After completing this treatment period, 56 patients chose to enter the trial’s long-term extension period, in which they will continue to receive Ultomiris for up to two years.
For ethical reasons, no participant received a placebo, as three approved therapies were already available. Trial data were compared with those of an external group of 47 patients who received a placebo in a Soliris Phase 3 trial, called PREVENT (NCT01892345), whose data supported Soliris’ approvals for AQP4-associated NMOSD.
Inclusion criteria were similar between CHAMPION-NMOSD and PREVENT, and patients in the external control group had comparable demographic and clinical features to those in the Ultomiris group.
Median follow-up time was about 17 months (range, nearly three months to over two years) for patients treated with Ultomiris and about eight months (range, nearly two weeks to over two years) for the external PREVENT group.
Results showed that the trial met its main goal, with no Ultomiris-treated patients experiencing relapses during follow-up compared with 20 patients experiencing relapses reported in the external placebo group.
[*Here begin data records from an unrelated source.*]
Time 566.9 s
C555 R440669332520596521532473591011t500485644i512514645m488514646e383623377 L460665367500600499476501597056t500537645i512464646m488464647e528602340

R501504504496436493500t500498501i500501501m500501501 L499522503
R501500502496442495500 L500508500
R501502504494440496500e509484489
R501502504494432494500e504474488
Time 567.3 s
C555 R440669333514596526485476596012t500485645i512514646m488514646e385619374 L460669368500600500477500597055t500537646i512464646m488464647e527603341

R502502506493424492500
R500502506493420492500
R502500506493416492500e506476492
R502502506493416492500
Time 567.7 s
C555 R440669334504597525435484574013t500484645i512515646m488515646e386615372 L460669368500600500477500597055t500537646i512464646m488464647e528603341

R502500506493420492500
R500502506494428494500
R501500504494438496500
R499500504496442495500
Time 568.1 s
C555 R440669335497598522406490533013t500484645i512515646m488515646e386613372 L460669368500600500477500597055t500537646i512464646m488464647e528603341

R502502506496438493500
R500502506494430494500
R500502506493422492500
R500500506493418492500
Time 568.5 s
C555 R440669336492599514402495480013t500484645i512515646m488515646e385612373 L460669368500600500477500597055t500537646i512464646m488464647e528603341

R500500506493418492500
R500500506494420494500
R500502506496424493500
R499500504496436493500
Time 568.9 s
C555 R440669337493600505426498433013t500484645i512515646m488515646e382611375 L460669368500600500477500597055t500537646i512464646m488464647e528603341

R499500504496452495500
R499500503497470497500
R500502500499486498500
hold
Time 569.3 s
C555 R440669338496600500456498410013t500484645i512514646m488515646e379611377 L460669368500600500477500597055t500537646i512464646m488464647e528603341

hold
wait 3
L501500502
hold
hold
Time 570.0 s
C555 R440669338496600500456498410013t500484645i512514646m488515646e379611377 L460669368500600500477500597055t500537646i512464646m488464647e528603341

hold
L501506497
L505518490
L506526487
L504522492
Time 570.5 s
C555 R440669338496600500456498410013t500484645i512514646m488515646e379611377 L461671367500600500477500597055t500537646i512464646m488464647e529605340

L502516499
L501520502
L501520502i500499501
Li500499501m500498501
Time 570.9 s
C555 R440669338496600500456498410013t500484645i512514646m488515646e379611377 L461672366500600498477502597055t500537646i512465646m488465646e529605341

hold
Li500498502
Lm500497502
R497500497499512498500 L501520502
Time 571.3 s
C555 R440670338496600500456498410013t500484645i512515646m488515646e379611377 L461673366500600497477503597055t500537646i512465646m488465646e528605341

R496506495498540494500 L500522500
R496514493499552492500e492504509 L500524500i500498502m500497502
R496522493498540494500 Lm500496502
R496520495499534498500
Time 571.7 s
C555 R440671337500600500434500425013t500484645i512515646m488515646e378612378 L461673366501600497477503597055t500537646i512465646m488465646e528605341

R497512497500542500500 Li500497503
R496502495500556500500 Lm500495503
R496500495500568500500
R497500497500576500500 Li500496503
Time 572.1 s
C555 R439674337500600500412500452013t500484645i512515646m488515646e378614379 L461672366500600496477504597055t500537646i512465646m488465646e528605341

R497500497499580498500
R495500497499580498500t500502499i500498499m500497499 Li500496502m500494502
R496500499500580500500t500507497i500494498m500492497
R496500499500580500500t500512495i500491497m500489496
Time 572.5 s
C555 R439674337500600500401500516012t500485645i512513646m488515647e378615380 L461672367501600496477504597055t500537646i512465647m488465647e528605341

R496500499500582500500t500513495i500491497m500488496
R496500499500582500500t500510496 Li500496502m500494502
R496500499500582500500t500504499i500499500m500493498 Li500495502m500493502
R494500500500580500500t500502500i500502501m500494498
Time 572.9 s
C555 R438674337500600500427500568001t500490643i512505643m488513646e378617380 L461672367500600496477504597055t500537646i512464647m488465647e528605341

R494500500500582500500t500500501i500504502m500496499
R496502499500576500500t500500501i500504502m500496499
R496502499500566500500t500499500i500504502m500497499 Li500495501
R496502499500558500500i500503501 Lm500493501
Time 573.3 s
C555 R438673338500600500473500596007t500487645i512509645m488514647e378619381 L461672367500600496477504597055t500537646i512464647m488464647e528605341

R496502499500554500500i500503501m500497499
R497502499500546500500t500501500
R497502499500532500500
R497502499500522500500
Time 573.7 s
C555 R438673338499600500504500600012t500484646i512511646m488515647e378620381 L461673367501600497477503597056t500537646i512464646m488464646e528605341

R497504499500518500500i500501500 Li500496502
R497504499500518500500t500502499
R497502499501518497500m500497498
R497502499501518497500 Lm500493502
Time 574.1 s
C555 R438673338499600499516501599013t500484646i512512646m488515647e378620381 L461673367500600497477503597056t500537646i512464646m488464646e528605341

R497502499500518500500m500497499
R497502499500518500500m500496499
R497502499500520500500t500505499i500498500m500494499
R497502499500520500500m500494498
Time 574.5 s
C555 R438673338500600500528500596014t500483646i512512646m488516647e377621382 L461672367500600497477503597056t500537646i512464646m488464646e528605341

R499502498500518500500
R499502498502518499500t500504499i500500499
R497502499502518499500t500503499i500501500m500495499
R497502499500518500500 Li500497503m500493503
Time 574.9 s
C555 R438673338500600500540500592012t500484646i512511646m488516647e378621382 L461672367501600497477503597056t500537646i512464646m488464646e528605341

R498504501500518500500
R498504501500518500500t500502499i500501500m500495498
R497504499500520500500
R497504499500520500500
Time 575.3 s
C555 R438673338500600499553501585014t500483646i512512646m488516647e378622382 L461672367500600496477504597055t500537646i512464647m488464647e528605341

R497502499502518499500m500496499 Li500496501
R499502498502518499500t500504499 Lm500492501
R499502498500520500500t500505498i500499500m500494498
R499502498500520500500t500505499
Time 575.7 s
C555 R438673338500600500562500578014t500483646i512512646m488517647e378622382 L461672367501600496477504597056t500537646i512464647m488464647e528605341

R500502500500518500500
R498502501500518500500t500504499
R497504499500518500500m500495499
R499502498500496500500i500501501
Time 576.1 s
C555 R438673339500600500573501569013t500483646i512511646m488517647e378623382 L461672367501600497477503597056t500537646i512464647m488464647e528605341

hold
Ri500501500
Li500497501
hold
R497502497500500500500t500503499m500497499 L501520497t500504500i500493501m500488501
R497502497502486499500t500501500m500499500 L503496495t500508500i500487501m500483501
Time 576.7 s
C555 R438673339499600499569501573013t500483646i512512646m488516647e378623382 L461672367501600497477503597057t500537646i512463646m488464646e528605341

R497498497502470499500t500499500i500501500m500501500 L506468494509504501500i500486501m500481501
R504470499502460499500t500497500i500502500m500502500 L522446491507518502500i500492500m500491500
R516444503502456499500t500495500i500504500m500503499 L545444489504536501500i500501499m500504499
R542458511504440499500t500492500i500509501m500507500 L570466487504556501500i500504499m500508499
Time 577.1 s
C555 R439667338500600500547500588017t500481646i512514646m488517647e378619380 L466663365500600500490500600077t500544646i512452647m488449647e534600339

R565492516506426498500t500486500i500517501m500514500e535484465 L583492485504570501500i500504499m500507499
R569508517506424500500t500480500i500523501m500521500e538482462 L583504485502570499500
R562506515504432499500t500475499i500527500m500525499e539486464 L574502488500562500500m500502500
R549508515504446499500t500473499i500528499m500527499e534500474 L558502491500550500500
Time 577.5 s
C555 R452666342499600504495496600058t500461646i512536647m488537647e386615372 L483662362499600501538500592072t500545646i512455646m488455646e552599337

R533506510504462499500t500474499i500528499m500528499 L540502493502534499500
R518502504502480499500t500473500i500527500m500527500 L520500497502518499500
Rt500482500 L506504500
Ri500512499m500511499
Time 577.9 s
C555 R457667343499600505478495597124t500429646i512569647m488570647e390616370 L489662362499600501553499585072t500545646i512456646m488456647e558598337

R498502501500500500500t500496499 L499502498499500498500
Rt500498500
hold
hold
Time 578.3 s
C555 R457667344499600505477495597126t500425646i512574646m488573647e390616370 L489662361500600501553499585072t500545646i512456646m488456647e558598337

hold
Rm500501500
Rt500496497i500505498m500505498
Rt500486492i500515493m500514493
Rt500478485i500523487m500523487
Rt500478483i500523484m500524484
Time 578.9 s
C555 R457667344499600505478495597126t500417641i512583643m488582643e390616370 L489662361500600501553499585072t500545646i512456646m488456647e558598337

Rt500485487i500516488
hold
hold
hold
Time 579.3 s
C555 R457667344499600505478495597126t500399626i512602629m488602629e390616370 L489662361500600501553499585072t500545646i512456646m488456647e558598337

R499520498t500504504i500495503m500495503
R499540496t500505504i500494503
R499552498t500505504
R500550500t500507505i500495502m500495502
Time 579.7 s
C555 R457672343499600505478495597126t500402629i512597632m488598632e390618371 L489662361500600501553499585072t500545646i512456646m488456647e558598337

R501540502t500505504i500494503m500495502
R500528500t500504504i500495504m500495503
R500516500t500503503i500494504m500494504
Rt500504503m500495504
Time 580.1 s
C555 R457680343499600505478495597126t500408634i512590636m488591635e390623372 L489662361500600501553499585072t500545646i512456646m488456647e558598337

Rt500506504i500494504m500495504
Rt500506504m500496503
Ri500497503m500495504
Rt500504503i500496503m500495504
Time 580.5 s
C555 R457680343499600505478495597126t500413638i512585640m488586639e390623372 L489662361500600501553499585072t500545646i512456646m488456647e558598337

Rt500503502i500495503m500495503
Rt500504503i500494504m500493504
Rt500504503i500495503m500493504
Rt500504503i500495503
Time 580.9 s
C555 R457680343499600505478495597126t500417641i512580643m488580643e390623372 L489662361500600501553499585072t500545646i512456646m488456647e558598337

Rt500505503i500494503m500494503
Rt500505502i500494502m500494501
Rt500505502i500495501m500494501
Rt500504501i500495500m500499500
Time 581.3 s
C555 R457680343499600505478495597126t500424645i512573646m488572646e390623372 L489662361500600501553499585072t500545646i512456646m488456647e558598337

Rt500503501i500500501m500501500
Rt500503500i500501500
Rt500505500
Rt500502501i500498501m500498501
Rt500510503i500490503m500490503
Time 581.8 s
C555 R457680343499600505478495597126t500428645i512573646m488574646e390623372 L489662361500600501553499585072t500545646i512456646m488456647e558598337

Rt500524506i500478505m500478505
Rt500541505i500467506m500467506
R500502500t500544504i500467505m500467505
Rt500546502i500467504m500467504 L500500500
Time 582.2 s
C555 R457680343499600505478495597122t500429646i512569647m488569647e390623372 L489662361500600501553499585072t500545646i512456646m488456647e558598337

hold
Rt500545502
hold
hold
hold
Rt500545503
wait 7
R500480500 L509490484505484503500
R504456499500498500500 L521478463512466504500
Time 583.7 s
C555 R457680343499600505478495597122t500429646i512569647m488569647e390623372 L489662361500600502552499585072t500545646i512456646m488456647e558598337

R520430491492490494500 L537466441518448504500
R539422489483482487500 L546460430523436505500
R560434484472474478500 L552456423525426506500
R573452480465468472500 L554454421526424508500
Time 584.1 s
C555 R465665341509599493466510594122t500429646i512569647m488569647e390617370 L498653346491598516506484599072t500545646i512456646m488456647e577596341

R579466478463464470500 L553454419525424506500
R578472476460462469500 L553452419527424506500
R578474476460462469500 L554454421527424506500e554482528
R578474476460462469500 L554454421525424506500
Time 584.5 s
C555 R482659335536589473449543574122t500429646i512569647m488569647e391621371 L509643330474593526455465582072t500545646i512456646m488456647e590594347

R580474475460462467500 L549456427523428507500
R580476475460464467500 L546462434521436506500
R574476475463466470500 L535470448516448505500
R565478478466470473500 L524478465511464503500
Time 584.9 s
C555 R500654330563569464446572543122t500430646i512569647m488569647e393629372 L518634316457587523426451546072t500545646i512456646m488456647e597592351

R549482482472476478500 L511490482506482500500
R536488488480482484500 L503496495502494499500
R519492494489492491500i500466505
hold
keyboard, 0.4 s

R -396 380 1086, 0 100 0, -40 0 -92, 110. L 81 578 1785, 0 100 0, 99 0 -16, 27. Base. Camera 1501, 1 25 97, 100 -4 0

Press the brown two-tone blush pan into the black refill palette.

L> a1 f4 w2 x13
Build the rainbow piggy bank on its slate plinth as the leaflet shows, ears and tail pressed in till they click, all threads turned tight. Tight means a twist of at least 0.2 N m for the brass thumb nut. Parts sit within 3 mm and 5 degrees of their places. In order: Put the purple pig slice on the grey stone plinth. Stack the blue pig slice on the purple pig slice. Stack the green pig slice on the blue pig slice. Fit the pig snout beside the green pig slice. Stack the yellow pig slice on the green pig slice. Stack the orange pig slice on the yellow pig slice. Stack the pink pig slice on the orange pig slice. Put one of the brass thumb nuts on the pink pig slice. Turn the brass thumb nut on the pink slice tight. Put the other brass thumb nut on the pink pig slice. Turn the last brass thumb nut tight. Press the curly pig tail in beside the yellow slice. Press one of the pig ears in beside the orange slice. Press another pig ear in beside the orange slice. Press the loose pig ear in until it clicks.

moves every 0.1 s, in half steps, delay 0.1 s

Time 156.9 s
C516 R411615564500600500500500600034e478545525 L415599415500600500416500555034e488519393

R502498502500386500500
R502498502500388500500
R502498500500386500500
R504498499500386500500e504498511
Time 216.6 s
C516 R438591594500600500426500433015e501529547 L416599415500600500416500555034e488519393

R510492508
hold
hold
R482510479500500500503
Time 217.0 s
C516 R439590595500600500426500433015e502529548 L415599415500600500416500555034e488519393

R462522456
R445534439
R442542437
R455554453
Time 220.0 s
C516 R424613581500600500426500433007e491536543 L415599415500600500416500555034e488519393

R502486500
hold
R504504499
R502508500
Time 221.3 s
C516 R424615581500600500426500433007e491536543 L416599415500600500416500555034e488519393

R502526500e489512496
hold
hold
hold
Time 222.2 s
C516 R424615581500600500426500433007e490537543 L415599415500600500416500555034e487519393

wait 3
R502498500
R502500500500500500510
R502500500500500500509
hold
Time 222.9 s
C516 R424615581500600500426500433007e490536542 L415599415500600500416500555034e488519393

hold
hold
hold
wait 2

This reflected a 98.6% drop in the risk of relapse with Ultomiris, which was statistically significant.
The average number of relapses per year was zero with Ultomiris, and all treated patients were free from relapses at 48 weeks (nearly one year) versus 63% of those given a placebo.
In addition, a significantly lower proportion of Ultomiris-treated patients experienced clinically important worsening in their walking skills compared with those in the external placebo group (3.4% vs. 23.4%).
Together, this meant that the trial also met key secondary efficacy goals.
Changes in quality of life and overall disability also favored Ultomiris, but group differences failed to reach statistical significance.
The therapy was generally well-tolerated, with a safety profile consistent with that of Ultomiris and Soliris for other indications, Pittock said.
Rates of adverse events were similar between groups, and a lower proportion of patients on Ultomiris reported serious adverse events relative to the external placebo group (13.8% vs. 55.3%).
The most commonly reported adverse events with Ultomiris included COVID-19 infection (24.1%), headache (24.1%), back pain (12.1%), joint pain (10.3%), and urinary tract infection (10.3%).
“All cases of COVID-19 were nonserious and considered to be unrelated to [Ultomiris],” Pittock said, while headache and back and joint pain are “well-known side effects” of the therapy.
Meningococcal infection, a bacterial illness that affects the brain and spinal cord, was reported in two Ultomiris-treated patients who had been vaccinated against such infection. Both recovered fully with no sequelae, and one continued in the trial.
Still, these cases highlight “the importance of close monitoring, risk evaluation, and mitigation strategies currently in place,” Pittock said. No deaths were reported during the study.
Results from additional subgroup and sensitivity analyses were also presented at the congress in two posters. They showed that Ultomiris remained superior to a placebo when patients were grouped based on age, sex, race/ethnicity, geographic region, and current and prior treatment regimen.
Also, the researchers found no evidence that differences between the Ultomiris and external placebo groups at study start had an impact on the observed treatment effect.
These findings “provide robust evidence for the efficacy and safety of [Ultomiris] in reducing relapse risk in patients with AQP4-positive NMOSD,” Pittock concluded.